I know exactly what you mean, as soon as the sun creeps over the windowsill I am off to bed and conk out for 7 hours straight.

Alaska? this is quiet interesting. As Alaska is geographically parallel with the Scandinavian countries where rates of DSPS are higher.

moonlake from America on November 11, 2011:

I wake every 4 hours never seem to make it past that. Let that light come through in the morning I'm out like a light.

My Mom said when I was little and they lived in Nome, Alaska my dad would be up playing cards with buddies and I would be right there sitting on his lap.

I am an Owl.

Micheal (author) from United Kingdom on November 10, 2011:

Hello marcoujor,

Thank god for central heating is all I will say lol

Glad you found the hub illuminating.

Maria Jordan from Jeffersonville PA on November 10, 2011:


This was fun! Thanks for not "going there" about why some of us gals have a difficult time sleeping... BTW, has someone turned up that heat again (LOL)?!

Anyway, being a nurse and hubbing do allow for me to be an owl and a lark! I am grateful to require less sleep with age!

Voted UP & UFABI-- Congratulations on your recent HubNugget! I will check that out soon, mar!

Hubertsvoice on November 09, 2011:

Have a nice nap. Rip Van Winkle.

Micheal (author) from United Kingdom on November 09, 2011:

Ha Ha funny Alastar, I have at 3 or 4 more hubs on this topic and will load them shortly.

I have actually booked myself into a sleep clinic for next month so that should be fun lol.
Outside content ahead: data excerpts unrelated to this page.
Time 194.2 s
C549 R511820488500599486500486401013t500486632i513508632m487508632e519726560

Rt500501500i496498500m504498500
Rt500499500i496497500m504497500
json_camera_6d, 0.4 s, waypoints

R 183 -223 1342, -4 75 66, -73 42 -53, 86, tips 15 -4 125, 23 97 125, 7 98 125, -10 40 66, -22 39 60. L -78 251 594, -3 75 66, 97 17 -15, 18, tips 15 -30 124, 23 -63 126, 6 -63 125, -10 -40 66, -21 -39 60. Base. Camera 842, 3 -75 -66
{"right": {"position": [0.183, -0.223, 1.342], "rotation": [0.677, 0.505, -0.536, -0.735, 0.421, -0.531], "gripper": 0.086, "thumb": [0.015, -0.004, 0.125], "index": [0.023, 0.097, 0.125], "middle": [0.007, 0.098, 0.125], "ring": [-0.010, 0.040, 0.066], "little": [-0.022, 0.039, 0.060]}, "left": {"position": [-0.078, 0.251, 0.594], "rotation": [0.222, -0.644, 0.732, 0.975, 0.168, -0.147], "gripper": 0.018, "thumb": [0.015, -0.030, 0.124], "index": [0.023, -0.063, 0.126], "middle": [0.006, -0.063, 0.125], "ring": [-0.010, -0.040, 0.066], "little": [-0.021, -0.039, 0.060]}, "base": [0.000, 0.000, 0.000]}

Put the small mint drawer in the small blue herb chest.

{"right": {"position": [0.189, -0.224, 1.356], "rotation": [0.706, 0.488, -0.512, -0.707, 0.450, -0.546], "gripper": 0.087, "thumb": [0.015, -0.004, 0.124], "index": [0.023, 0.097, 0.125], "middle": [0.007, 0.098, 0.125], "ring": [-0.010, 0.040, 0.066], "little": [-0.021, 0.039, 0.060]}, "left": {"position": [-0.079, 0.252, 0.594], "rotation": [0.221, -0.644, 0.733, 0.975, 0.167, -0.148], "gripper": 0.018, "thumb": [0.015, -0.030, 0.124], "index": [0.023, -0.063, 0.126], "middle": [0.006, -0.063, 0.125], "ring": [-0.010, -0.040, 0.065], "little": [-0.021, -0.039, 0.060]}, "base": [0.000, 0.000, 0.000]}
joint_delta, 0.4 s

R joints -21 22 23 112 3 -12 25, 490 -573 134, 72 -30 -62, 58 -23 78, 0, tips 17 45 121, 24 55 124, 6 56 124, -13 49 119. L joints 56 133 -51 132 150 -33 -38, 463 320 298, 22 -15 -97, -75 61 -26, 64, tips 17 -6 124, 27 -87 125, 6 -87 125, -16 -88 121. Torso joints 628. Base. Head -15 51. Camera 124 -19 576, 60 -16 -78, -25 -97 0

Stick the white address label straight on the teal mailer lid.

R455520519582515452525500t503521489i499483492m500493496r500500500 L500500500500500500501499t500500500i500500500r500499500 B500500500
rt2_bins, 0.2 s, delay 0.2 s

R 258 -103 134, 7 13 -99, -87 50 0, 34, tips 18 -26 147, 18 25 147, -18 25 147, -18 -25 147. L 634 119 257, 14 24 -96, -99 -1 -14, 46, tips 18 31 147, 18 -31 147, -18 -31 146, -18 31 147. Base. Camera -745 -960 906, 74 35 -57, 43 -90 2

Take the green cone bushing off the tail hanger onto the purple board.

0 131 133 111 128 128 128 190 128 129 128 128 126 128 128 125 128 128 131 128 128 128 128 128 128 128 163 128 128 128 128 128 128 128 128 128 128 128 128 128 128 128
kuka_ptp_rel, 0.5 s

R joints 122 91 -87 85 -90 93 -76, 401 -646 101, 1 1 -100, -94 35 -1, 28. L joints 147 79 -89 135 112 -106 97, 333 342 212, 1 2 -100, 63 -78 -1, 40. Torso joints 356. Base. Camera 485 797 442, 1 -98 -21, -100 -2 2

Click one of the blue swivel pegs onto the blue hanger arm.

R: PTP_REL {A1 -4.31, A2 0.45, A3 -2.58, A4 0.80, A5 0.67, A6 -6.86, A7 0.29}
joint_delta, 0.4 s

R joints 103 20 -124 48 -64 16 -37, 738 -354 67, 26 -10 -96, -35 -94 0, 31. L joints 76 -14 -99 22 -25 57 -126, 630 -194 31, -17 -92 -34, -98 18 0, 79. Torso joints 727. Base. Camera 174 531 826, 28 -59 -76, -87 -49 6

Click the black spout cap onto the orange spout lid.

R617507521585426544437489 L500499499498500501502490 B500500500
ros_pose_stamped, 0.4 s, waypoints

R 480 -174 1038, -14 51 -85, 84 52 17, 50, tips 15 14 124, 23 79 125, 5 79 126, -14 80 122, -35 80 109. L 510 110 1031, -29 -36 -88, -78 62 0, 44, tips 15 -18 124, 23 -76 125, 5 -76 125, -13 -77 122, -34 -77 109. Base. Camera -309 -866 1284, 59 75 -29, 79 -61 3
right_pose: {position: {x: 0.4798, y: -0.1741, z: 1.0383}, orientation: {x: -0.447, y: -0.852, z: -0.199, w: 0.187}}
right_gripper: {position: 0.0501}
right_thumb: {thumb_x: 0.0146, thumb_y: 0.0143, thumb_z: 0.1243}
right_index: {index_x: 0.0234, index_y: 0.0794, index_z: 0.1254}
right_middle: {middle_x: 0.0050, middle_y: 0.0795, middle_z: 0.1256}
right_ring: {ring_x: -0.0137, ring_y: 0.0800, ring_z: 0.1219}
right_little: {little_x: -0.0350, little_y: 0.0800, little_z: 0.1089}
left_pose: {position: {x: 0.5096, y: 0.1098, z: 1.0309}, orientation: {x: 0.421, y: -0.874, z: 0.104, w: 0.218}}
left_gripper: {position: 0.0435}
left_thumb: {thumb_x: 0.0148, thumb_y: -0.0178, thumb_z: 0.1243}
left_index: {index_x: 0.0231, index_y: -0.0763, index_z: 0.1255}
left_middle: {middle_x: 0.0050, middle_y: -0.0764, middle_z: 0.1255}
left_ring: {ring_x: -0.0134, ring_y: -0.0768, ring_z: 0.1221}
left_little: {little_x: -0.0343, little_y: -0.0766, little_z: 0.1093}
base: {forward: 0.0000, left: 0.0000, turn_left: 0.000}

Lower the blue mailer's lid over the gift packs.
Thanks for the visit and comments ZZZZZZZZZZZZZZ! lol

Alastar Packer from North Carolina on November 09, 2011:

ZZZZZZZ...uh, where am I? Oh! Hello molometer; some good info on sleep probs. Wake up every 2 or 3 hours sometimes. Its not snoring, apnea, or the syndrome. Will stay up on your sleep series and see what else you write on it.

Micheal (author) from United Kingdom on November 09, 2011:

Good night or is it Good morning lol

Hubertsvoice on November 08, 2011:

Bony nachos

Micheal (author) from United Kingdom on November 08, 2011:

I really must retire. 3 times you say. O dear. I am knackered though. lol I really must go to bed. Now!

Hubertsvoice on November 08, 2011:

You posted that message three times. Did you fall asleep on the enter button?

Hubertsvoice on November 08, 2011:

Thank you cepheid. I love to have fun. Glad you both enjoyed.